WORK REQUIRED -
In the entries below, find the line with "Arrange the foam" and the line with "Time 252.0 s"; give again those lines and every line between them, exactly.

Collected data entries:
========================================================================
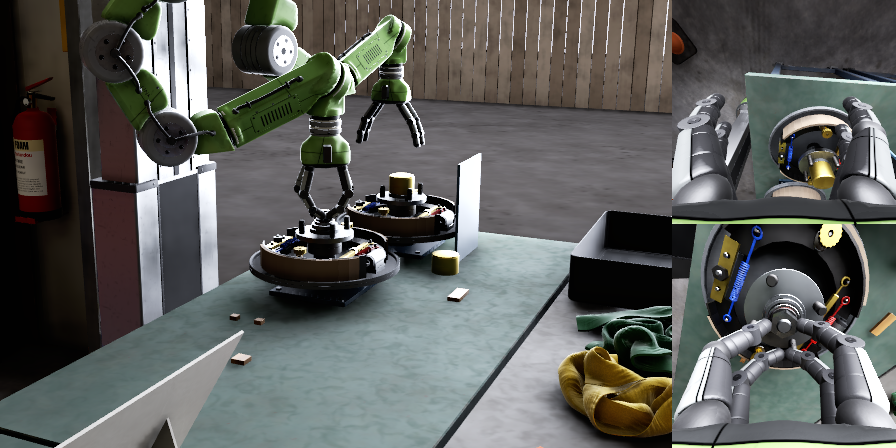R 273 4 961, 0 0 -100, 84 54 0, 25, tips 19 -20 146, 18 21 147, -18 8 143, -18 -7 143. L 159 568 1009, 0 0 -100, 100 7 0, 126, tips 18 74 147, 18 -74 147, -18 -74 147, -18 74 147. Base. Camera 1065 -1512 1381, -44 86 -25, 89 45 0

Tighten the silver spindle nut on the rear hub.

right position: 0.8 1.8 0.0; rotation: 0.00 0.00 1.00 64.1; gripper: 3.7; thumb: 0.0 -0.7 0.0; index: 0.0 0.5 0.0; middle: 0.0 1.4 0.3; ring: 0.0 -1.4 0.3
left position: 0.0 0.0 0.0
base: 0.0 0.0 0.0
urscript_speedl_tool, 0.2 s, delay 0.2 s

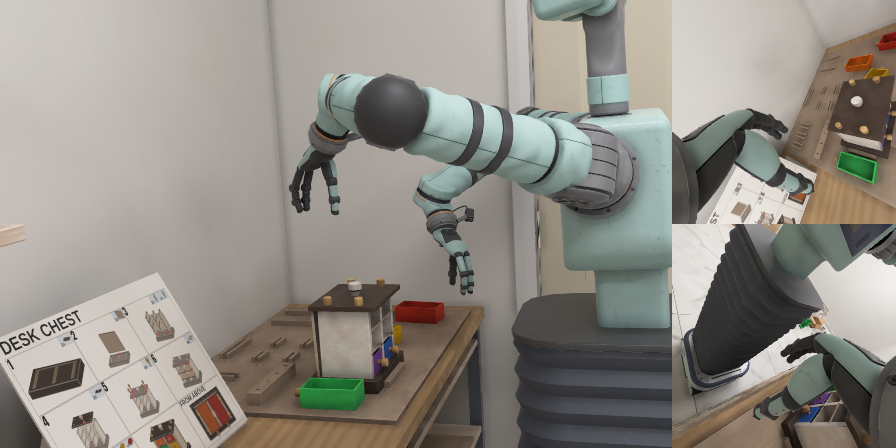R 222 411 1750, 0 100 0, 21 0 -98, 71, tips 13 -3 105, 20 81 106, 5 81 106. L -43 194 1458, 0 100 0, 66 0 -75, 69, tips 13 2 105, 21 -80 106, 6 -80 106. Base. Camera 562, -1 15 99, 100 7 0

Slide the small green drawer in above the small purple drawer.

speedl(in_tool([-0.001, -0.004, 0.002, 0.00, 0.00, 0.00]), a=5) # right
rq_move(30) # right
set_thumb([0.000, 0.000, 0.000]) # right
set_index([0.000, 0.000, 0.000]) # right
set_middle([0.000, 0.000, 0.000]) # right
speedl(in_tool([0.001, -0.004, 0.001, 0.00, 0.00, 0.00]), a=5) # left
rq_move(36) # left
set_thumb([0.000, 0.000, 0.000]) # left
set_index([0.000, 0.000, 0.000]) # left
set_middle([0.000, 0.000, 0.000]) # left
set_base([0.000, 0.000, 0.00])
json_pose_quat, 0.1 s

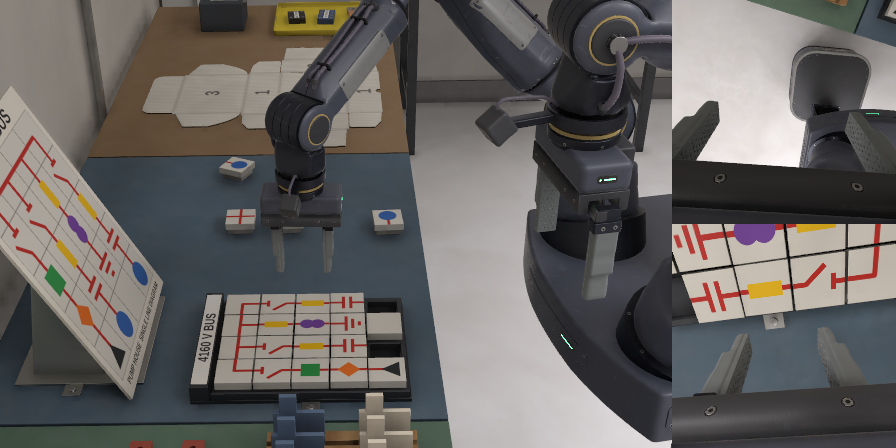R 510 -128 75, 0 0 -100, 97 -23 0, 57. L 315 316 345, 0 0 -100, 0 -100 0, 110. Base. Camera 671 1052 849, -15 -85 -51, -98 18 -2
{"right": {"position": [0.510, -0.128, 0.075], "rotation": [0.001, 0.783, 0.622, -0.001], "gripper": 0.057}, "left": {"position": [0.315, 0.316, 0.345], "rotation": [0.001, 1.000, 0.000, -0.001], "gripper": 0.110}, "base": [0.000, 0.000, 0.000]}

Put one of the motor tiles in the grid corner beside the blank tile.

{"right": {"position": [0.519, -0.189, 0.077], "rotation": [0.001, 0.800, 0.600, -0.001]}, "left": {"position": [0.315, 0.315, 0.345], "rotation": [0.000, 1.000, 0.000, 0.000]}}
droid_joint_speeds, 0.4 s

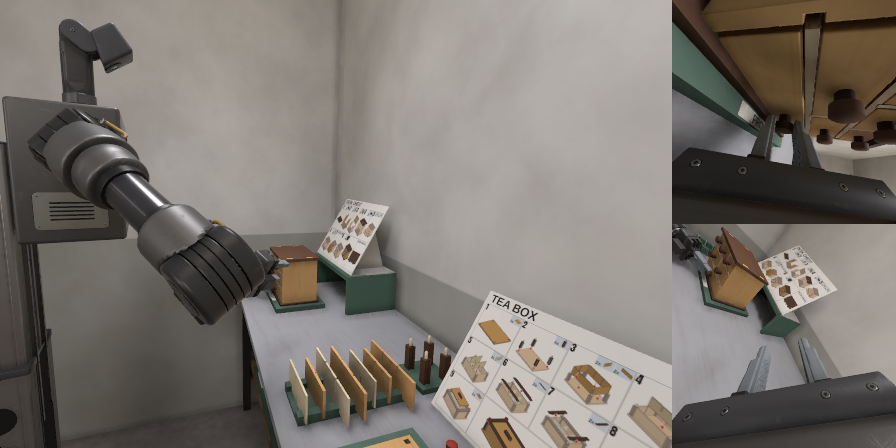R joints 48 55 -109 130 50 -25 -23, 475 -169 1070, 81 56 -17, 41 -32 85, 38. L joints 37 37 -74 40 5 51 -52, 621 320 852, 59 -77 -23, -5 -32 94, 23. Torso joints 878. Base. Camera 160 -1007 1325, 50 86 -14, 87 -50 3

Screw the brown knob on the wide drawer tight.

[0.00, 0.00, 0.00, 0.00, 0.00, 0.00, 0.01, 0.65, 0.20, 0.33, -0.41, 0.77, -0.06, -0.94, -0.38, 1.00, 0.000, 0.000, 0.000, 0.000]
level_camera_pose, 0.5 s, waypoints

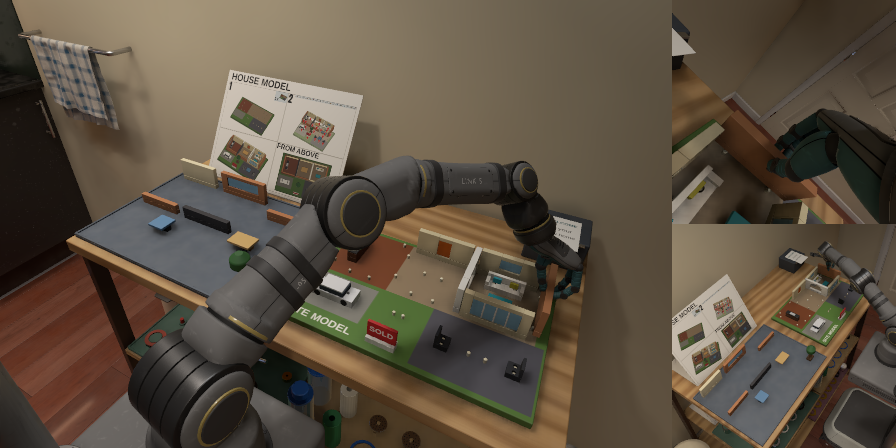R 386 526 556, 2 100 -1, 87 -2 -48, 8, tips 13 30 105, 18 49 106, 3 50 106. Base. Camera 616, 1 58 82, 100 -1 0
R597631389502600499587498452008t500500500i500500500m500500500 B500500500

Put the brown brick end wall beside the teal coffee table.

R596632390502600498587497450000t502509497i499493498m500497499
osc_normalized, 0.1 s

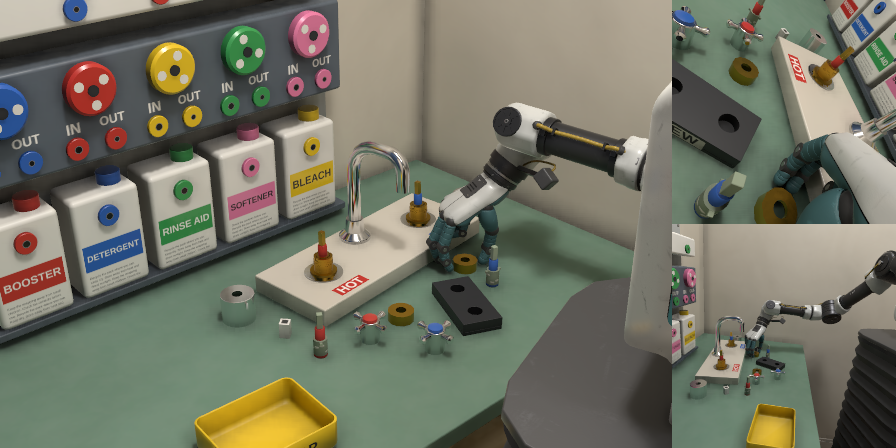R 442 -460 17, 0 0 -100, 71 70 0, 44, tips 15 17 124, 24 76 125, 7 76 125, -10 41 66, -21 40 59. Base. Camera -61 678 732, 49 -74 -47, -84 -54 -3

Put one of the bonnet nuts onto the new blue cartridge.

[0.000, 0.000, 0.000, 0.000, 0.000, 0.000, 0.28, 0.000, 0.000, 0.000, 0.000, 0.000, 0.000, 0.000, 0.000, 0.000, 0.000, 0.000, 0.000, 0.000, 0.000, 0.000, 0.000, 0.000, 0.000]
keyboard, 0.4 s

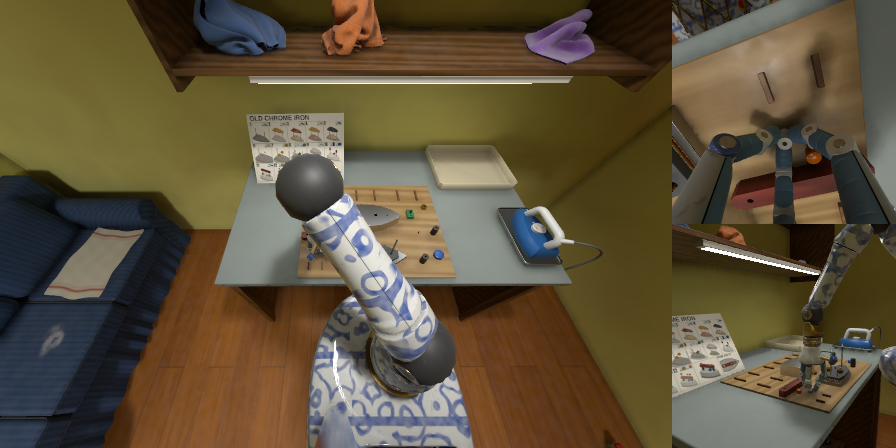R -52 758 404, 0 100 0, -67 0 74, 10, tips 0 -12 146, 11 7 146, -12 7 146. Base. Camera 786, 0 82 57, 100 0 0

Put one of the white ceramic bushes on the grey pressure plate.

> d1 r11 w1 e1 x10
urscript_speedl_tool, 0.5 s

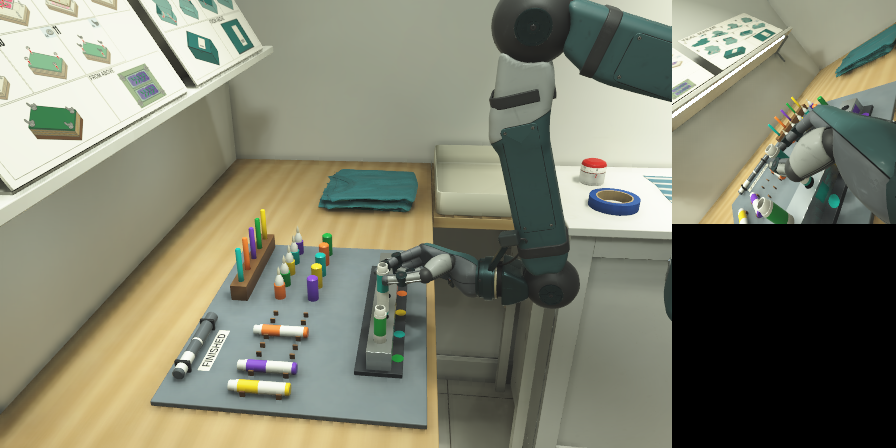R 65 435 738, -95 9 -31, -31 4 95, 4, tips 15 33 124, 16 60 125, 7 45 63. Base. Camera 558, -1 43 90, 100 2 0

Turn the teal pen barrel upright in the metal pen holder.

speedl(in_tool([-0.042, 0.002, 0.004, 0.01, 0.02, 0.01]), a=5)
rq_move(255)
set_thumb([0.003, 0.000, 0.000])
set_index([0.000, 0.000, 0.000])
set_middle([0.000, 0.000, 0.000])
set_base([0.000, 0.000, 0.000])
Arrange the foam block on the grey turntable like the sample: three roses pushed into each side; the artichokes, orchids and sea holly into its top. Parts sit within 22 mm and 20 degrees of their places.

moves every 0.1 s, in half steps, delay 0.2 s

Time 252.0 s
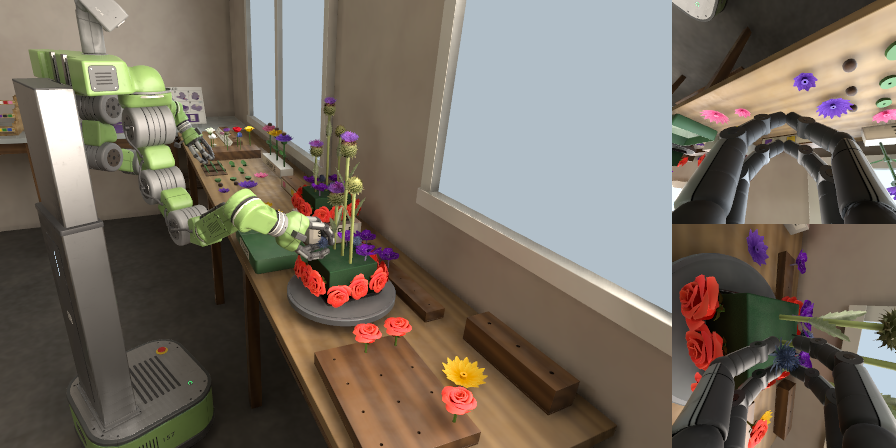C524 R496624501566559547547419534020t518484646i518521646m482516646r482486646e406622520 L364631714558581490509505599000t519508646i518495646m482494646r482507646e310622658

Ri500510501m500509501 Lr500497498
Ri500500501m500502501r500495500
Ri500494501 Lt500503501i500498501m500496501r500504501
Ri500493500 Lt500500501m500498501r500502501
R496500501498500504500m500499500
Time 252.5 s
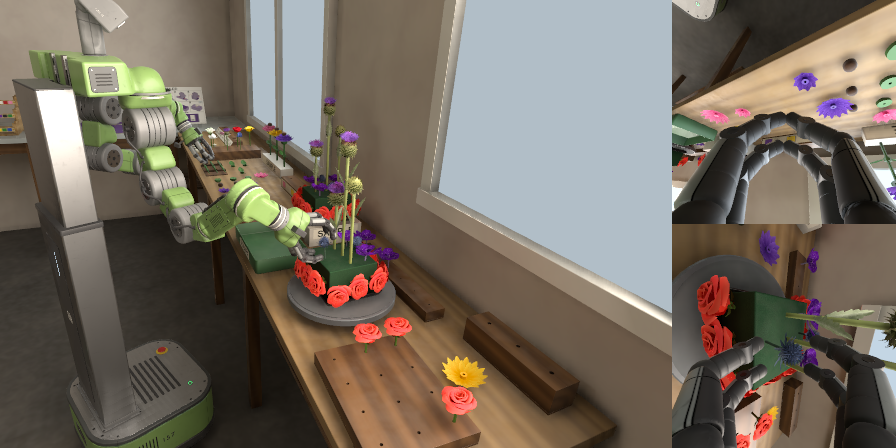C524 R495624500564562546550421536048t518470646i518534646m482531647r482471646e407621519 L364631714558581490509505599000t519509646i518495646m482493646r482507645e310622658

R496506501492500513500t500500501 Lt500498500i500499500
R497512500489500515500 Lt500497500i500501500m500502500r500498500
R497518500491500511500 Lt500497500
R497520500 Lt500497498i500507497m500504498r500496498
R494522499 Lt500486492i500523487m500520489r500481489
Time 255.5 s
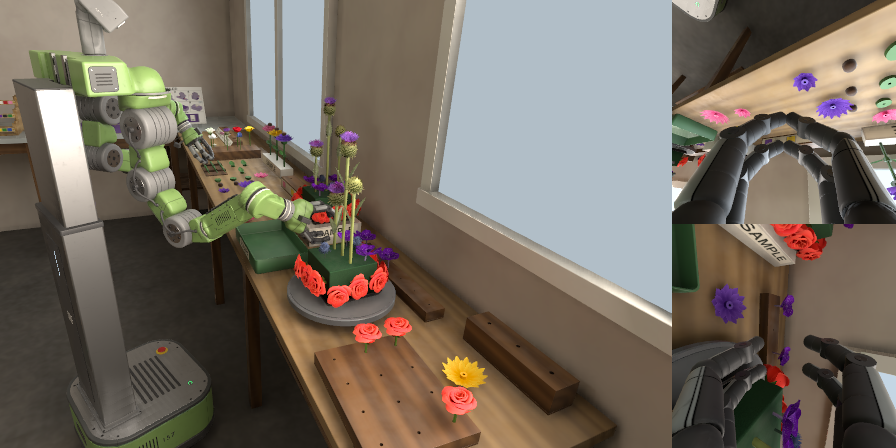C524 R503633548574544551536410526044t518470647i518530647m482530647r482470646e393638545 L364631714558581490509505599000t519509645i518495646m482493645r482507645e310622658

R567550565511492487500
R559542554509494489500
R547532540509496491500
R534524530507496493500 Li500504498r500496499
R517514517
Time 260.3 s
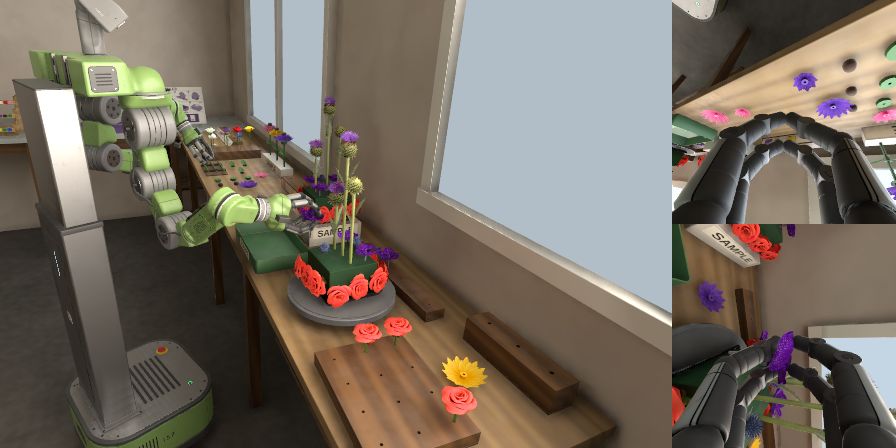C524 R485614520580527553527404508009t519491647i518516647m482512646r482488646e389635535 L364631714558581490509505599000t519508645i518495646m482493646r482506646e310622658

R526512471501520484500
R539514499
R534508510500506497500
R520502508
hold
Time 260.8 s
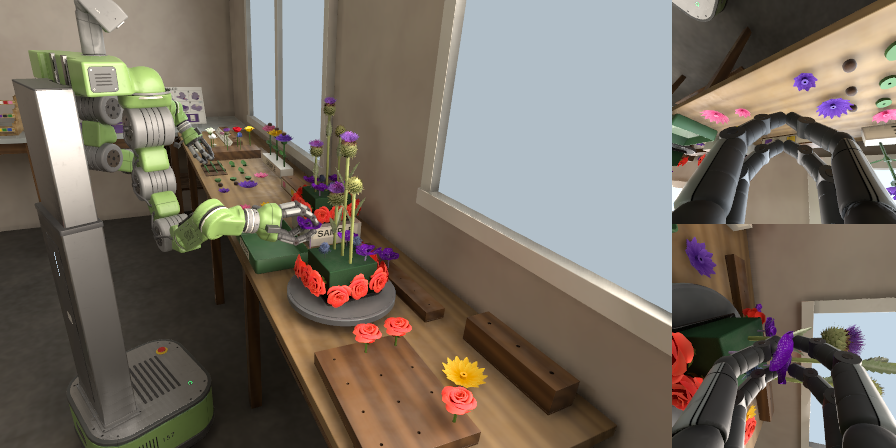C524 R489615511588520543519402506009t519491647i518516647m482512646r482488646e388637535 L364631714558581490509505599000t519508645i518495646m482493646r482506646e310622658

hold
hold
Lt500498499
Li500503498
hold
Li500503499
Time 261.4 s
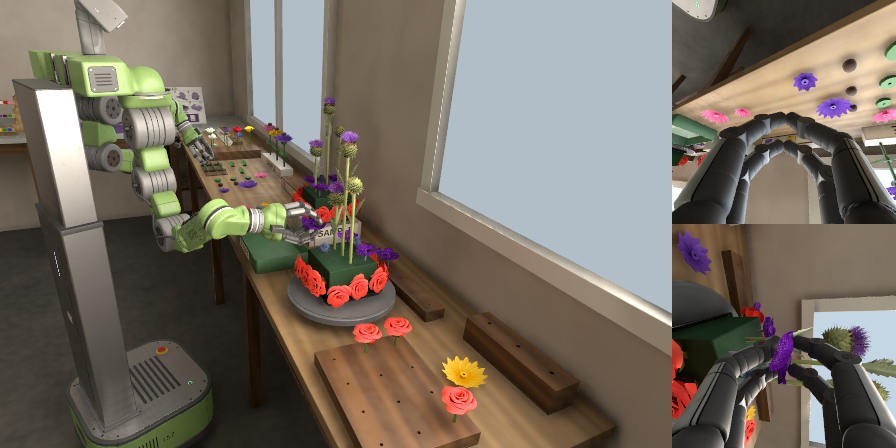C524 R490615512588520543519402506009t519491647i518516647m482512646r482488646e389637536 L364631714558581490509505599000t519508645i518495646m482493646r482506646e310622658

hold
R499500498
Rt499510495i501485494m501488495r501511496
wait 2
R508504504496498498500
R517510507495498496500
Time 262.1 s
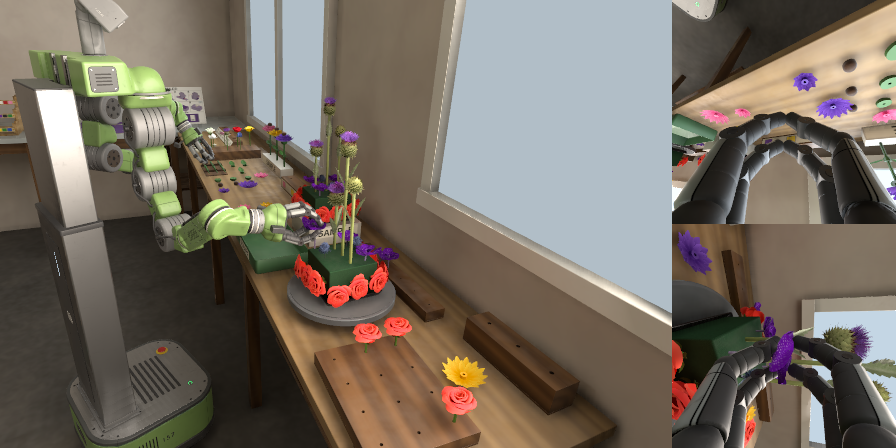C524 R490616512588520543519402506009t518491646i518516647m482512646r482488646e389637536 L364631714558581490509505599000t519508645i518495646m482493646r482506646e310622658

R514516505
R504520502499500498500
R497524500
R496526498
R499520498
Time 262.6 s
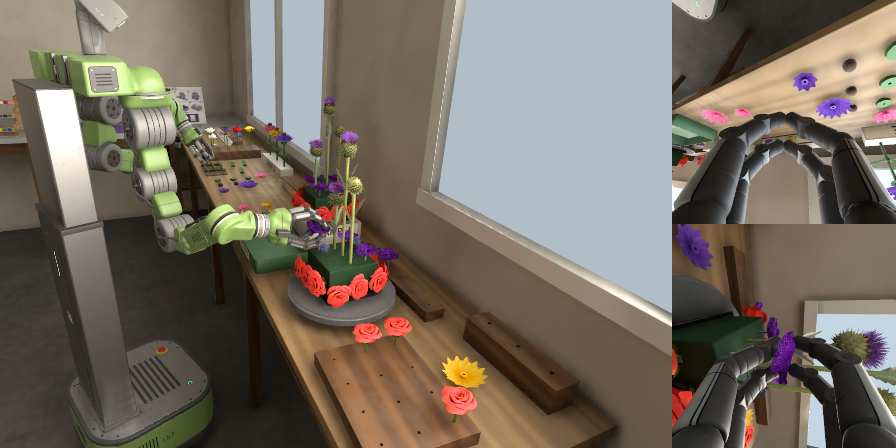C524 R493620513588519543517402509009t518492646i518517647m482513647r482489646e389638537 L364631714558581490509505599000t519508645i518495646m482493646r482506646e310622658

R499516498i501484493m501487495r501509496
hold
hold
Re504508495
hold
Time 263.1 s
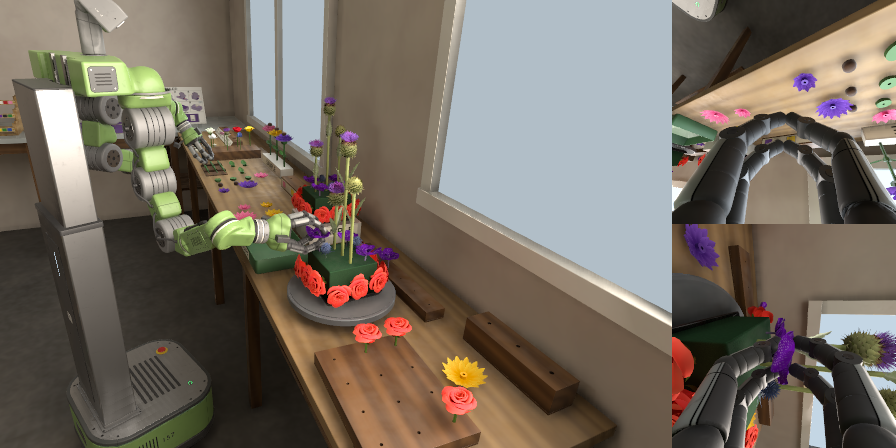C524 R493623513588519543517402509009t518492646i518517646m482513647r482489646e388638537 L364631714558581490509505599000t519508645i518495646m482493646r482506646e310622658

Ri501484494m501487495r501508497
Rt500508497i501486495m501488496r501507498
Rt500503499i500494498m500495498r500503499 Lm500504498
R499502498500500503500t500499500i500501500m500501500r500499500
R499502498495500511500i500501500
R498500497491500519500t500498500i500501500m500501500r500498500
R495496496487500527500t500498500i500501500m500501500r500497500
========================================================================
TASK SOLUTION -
Arrange the foam block on the grey turntable like the sample: three roses pushed into each side; the artichokes, orchids and sea holly into its top. Parts sit within 22 mm and 20 degrees of their places.

moves every 0.1 s, in half steps, delay 0.2 s

Time 252.0 s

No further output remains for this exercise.